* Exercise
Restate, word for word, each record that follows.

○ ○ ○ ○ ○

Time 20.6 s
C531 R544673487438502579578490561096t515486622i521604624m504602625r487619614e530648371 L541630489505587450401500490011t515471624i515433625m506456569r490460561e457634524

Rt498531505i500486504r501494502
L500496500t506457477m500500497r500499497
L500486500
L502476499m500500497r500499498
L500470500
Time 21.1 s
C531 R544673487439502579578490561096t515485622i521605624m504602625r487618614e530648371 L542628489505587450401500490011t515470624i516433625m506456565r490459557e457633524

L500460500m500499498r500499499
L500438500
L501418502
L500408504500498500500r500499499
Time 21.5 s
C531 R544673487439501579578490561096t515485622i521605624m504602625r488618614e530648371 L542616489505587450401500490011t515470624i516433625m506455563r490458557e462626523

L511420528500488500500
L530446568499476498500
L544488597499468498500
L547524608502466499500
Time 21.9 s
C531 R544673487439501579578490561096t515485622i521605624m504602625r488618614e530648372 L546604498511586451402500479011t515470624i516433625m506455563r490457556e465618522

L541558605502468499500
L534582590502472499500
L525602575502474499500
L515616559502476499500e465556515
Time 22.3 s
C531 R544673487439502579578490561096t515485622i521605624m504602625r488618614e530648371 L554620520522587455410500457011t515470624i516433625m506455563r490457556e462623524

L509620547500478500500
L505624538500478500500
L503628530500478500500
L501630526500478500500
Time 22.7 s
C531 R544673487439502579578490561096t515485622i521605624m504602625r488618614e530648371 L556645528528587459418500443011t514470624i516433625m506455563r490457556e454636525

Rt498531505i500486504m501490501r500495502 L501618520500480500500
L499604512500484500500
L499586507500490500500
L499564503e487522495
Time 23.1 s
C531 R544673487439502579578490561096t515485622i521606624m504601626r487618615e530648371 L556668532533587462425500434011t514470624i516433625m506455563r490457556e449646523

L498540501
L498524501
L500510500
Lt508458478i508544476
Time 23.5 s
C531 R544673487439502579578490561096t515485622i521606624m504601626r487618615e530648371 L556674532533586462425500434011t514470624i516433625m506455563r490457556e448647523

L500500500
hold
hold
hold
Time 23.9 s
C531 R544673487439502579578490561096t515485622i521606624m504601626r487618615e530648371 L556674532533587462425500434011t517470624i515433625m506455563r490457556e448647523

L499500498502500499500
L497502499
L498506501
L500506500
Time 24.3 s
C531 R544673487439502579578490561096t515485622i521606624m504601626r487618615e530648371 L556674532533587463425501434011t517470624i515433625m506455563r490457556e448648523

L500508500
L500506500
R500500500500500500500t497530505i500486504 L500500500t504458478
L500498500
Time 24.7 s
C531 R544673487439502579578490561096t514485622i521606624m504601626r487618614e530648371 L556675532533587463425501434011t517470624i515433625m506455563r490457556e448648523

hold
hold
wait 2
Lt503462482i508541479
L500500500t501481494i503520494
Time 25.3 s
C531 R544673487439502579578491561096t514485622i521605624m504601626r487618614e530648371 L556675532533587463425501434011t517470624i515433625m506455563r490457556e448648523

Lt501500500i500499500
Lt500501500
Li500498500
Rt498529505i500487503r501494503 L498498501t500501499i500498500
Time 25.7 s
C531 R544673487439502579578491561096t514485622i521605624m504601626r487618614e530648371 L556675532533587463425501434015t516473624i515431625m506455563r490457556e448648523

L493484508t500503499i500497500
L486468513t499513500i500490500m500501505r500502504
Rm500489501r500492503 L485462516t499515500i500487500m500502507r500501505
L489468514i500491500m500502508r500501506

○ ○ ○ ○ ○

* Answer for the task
Time 20.6 s
C531 R544673487438502579578490561096t515486622i521604624m504602625r487619614e530648371 L541630489505587450401500490011t515471624i515433625m506456569r490460561e457634524

Rt498531505i500486504r501494502
L500496500t506457477m500500497r500499497
L500486500
L502476499m500500497r500499498
L500470500
Time 21.1 s
C531 R544673487439502579578490561096t515485622i521605624m504602625r487618614e530648371 L542628489505587450401500490011t515470624i516433625m506456565r490459557e457633524

L500460500m500499498r500499499
L500438500
L501418502
L500408504500498500500r500499499
Time 21.5 s
C531 R544673487439501579578490561096t515485622i521605624m504602625r488618614e530648371 L542616489505587450401500490011t515470624i516433625m506455563r490458557e462626523

L511420528500488500500
L530446568499476498500
L544488597499468498500
L547524608502466499500
Time 21.9 s
C531 R544673487439501579578490561096t515485622i521605624m504602625r488618614e530648372 L546604498511586451402500479011t515470624i516433625m506455563r490457556e465618522

L541558605502468499500
L534582590502472499500
L525602575502474499500
L515616559502476499500e465556515
Time 22.3 s
C531 R544673487439502579578490561096t515485622i521605624m504602625r488618614e530648371 L554620520522587455410500457011t515470624i516433625m506455563r490457556e462623524

L509620547500478500500
L505624538500478500500
L503628530500478500500
L501630526500478500500
Time 22.7 s
C531 R544673487439502579578490561096t515485622i521605624m504602625r488618614e530648371 L556645528528587459418500443011t514470624i516433625m506455563r490457556e454636525

Rt498531505i500486504m501490501r500495502 L501618520500480500500
L499604512500484500500
L499586507500490500500
L499564503e487522495
Time 23.1 s
C531 R544673487439502579578490561096t515485622i521606624m504601626r487618615e530648371 L556668532533587462425500434011t514470624i516433625m506455563r490457556e449646523

L498540501
L498524501
L500510500
Lt508458478i508544476
Time 23.5 s
C531 R544673487439502579578490561096t515485622i521606624m504601626r487618615e530648371 L556674532533586462425500434011t514470624i516433625m506455563r490457556e448647523

L500500500
hold
hold
hold
Time 23.9 s
C531 R544673487439502579578490561096t515485622i521606624m504601626r487618615e530648371 L556674532533587462425500434011t517470624i515433625m506455563r490457556e448647523

L499500498502500499500
L497502499
L498506501
L500506500
Time 24.3 s
C531 R544673487439502579578490561096t515485622i521606624m504601626r487618615e530648371 L556674532533587463425501434011t517470624i515433625m506455563r490457556e448648523

L500508500
L500506500
R500500500500500500500t497530505i500486504 L500500500t504458478
L500498500
Time 24.7 s
C531 R544673487439502579578490561096t514485622i521606624m504601626r487618614e530648371 L556675532533587463425501434011t517470624i515433625m506455563r490457556e448648523

hold
hold
wait 2
Lt503462482i508541479
L500500500t501481494i503520494
Time 25.3 s
C531 R544673487439502579578491561096t514485622i521605624m504601626r487618614e530648371 L556675532533587463425501434011t517470624i515433625m506455563r490457556e448648523

Lt501500500i500499500
Lt500501500
Li500498500
Rt498529505i500487503r501494503 L498498501t500501499i500498500
Time 25.7 s
C531 R544673487439502579578491561096t514485622i521605624m504601626r487618614e530648371 L556675532533587463425501434015t516473624i515431625m506455563r490457556e448648523

L493484508t500503499i500497500
L486468513t499513500i500490500m500501505r500502504
Rm500489501r500492503 L485462516t499515500i500487500m500502507r500501505
L489468514i500491500m500502508r500501506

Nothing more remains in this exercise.